Il rapporto indica che “colmare il divario di genere nella produttività agricola e il divario salariale nei sistemi agroalimentari aumenterebbe il prodotto interno lordo globale dell’1% (circa un trilione di dollari). Ciò diminuirebbe l’insicurezza alimentare globale di circa 2 punti percentuali, riducendo di 45 milioni il numero di persone che ne soffrono”. Inoltre “se la metà dei produttori su piccola scala beneficiasse di interventi di sviluppo incentrati sull’emancipazione delle donne, ciò farebbe crescere significativamente i redditi di altri 58 milioni di persone e aumenterebbe la resilienza di ulteriori 235 milioni di persone”.
Circa la metà della forza lavoro nel settore agricolo è composta da donne in diversi paesi del sud-est asiatico, tra cui Cambogia, Repubblica democratica popolare del Laos e Vietnam.

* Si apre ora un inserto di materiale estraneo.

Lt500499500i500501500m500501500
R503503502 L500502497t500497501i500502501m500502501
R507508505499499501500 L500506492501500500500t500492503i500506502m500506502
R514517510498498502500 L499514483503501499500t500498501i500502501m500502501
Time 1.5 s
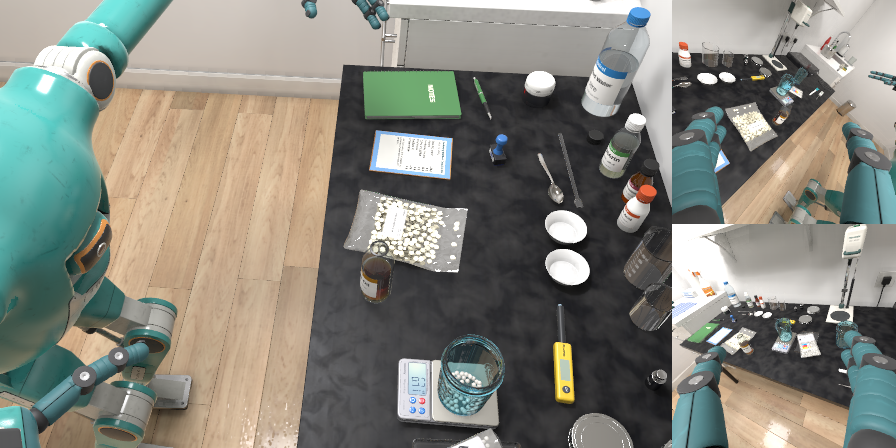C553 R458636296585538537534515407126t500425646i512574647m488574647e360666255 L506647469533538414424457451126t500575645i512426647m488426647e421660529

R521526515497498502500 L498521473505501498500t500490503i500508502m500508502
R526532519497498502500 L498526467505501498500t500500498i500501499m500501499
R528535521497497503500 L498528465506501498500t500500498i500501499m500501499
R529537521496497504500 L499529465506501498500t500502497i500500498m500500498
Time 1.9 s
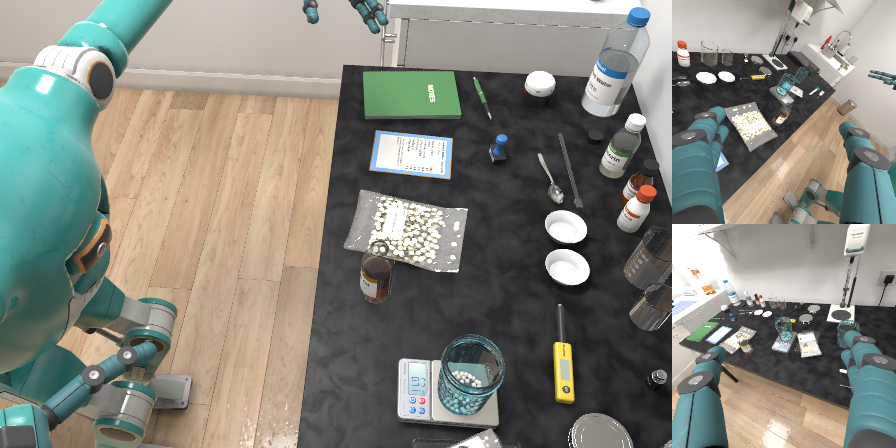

Nell’Asia meridionale, lavora nei sistemi agroalimentari il 71% delle donne, contro il 47% degli uomini, anche se la forza lavoro è prevalentemente maschile.

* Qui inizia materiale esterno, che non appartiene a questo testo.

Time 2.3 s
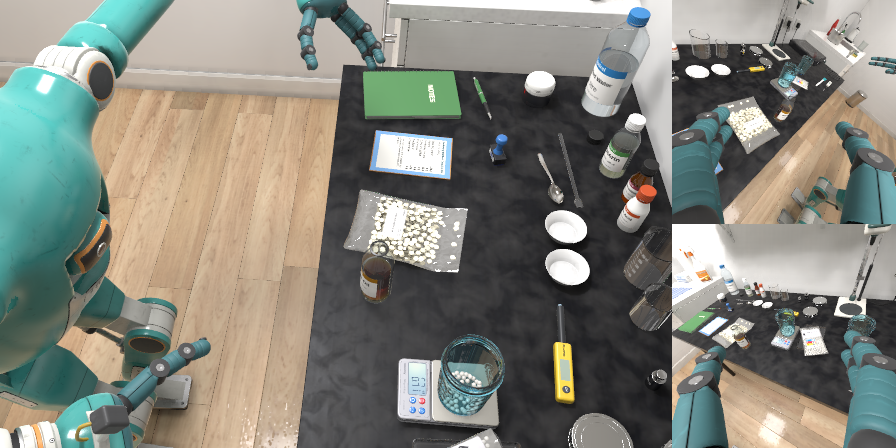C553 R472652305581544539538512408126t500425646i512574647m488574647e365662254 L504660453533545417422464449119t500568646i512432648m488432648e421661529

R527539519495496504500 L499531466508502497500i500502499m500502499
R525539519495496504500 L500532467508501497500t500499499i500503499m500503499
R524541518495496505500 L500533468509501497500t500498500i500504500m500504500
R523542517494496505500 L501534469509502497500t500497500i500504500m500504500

Nell’Africa sub-sahariana, le donne costituiscono oltre il 50% della forza lavoro agricola e il 66% dell’occupazione femminile è nei sistemi agroalimentari, rispetto al 60% di quella maschile.
Il settore è una fonte fondamentale per l’occupazione di giovani donne, in particolare quelle di età compresa tra i 15 e i 24 anni.
Le donne supportano la famiglia con la cura non retribuita dei bambini e di altri membri della famiglia stessa con le implicazioni che questo comporta sul loro tempo e sulla loro occupazione.
Anche la produttività della terra tra le aziende agricole si differenzia del 24% a seconda se sono gestite da donne o da uomini. In media, le donne guadagnano il 18,4% in meno degli uomini nel lavoro salariato in agricoltura; ciò significa che ricevono 82 centesimi per ogni dollaro guadagnato dagli uomini.
La quota del diritto di possesso su terreni agricoli, per gli uomini, è doppia rispetto a quella delle donne in oltre il 40% dei paesi che hanno fornito informazioni sulla proprietà fondiaria. Nonostante questo, la percentuale di donne tra i proprietari terrieri è aumentata in 10 paesi su 18 nell’ultimo decennio, con notevoli miglioramenti in diversi paesi dell’Africa sub-sahariana e dell’Asia meridionale.
Il divario di genere nell’accesso ai conti bancari si è ridotto da 9 a 6 punti percentuali tra il 2017 e il 2021.
Per andare verso l’uguaglianza di genere e l’emancipazione delle donne, il rapporto Fao evidenzia il fondamentale ruolo dell’attenzione politica alle problematiche dei vari paesi, attraverso misure come l’eliminazione di norme sociali discriminanti e lo sviluppo di progetti atti a rafforzare le capacità delle donne attraverso l’istruzione e la formazione, oltre a iniziative volte ad aumentare l’emancipazione delle donne anche con il coinvolgimento di uomini, ragazzi e leader delle comunità, nei processi di trasformazione di genere.
Negli ultimi dieci anni risultano aumentati i quadri politici nazionali che affrontano questioni di genere e anche se oltre il 75% delle politiche agricole analizzate dalla Fao riconoscevano il ruolo e/o le sfide delle donne in agricoltura, solo il 19% aveva l’uguaglianza di genere in agricoltura o i diritti delle donne come obiettivi politici espliciti. Solo il 13% ha incoraggiato la partecipazione delle donne rurali al ciclo politico.